There do exist methods that can infer the causal direction from two random variables. Generally, they exploit the sophisticated properties of the joint distribution. The linear trace method [14, 42] infers linear causal relations of the form $$Y = AX$$, where A is the structure matrix that maps the cause to the effect, using the linear trace condition which operates on A, and the covariance matrix of X, $$\varSigma _X$$. The kernelized trace method [4] can infer nonlinear causal relations, but requires the causal relation to be deterministic, functional, and invertible. In theory, we do not make any assumptions on the causal relation between variables.

One of the key frameworks for causal inference is the Additive Noise Models (ANM) [11, 27, 31, 41]. The ANM assume that the effect is governed by the cause and an additive noise, and the causal inference is done by finding the direction that admits such a model. Peters et al. [26] propose an ANM for discrete numeric data. However, regression is not ideal for modelling nominal variables. Furthermore, it only works with univariate cause–effect pairs.

Algorithmic information theory provides a sound general theoretical foundation for causal inference [12]. As such, causality is defined in terms of the algorithmic similarity between data objects. In particular, for two random variables $$X$$ and $$Y$$, if $$X$$ causes $$Y$$, the shortest description of the joint distribution $$P \left( X, Y \right)$$ is given by the separate description of the marginal distribution of the cause $$P \left( X \right)$$ and the conditional distribution of the effect given the cause $$P (Y \mid X)$$  [12]. The algorithmic information theoretic viewpoint of causality is more general in the sense that any physical process can be simulated by a Turing machine. Janzing and Steudel [13] use it to justify the ANM-based causal discovery.

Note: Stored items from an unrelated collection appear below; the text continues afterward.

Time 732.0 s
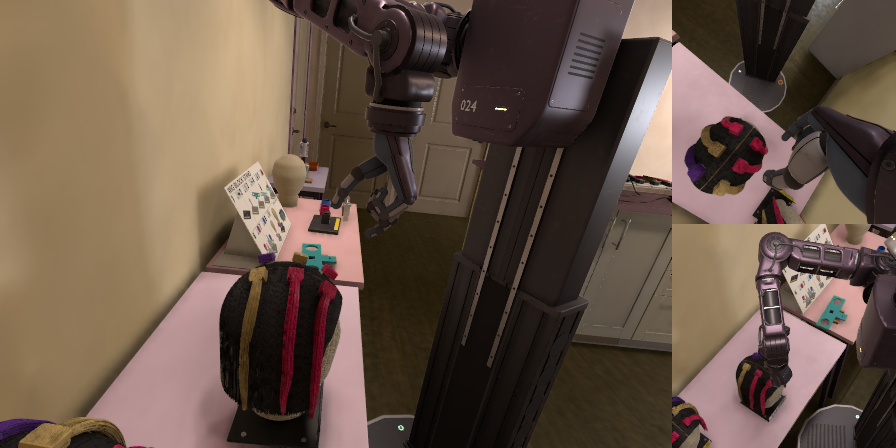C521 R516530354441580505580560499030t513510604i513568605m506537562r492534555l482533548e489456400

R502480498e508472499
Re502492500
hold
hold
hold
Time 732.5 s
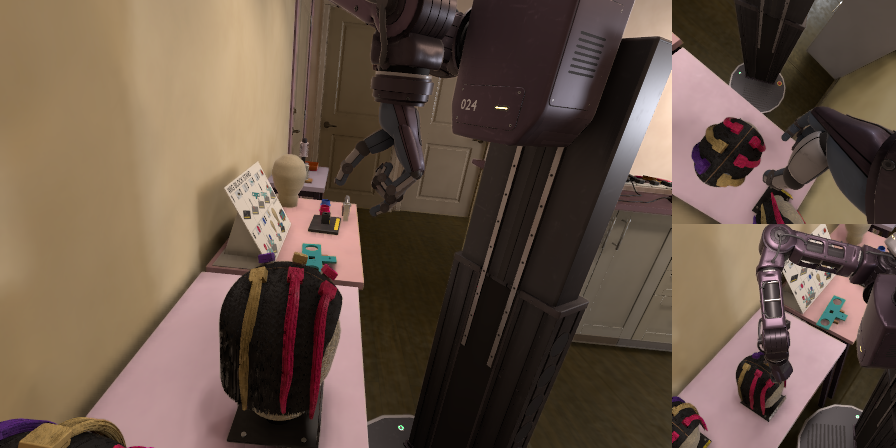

Kolmogorov complexity, however, is not computable. To perform causal inference based on algorithmic information theoretic frameworks therefore requires (efficiently) computable notions of independence or information. The information-geometric approach [16] defines independence in terms of the orthogonality in information space. Sgouritsa et al. [30] define independence in terms of the accuracy of the estimation of conditional distribution using corresponding marginal distribution. Janzing and Schölkopf [12] sketch how comparing marginal distributions, and resource-bounded computation could be used to infer causal direction, but do not give practical instantiations. Vreeken [39] proposed Ergo, a causal inference framework based on relative conditional complexities, $$K(Y \mid X) / K(Y)$$ and $$K(X \mid Y) / K(X)$$, that infers the direction with the lowest relative complexity. To apply this method in practice for univariate and multivariate continuous real-valued data, Vreeken instantiates it using cumulative entropy.

All above methods consider numeric data only. Causal inference on observational binary data has seen much less attention. The classic proposal by Silverstein et al. [32] uses conditional independence test, and hence requires an independent variable $$Z$$ to tell whether $$X$$ and $$Y$$ have any causal relation. A very recent proposal by Liu and Chan [21] defines independence in terms of the distance correlation between empirical distributions $$P \left( X \right)$$ and $$P (Y \mid X)$$ and proposes Dc to infer the causal direction from nominal data. In the experiments, we will compare to Dc directly. In addition, we will compare to the Ergo score [39], instantiating it with Pack as $$L(Y, M_{Y \mid X} \mid X) / L(Y, M_Y)$$ and vice versa.

## 7 Experiments

We implemented Origo in Python and provide the source code for research purposes, along with the used datasets, and synthetic dataset generator.Footnote 3 All experiments were executed single-threaded on MacBook Pro with 2.5 GHz Intel Core i7 processor and 16 GB memory running Mac OS X. We consider synthetic, benchmark, and real-world data. We compare Origo against the Ergo score [39] instantiated with Pack, and Dc  [21].

### 7.1 Synthetic data

To evaluate Origo on the data with known ground truth, we consider synthetic data. In particular, we generate binary data $$X$$ and $$Y$$ such that attributes in $$Y$$ probabilistically depend on the attributes of $$X$$, termed here onwards dependency. Throughout the experiments on synthetic data, we generate $$X$$ of size $$5000\hbox {-by-}k$$, and $$Y$$ of size $$5000\hbox {-by-}l$$.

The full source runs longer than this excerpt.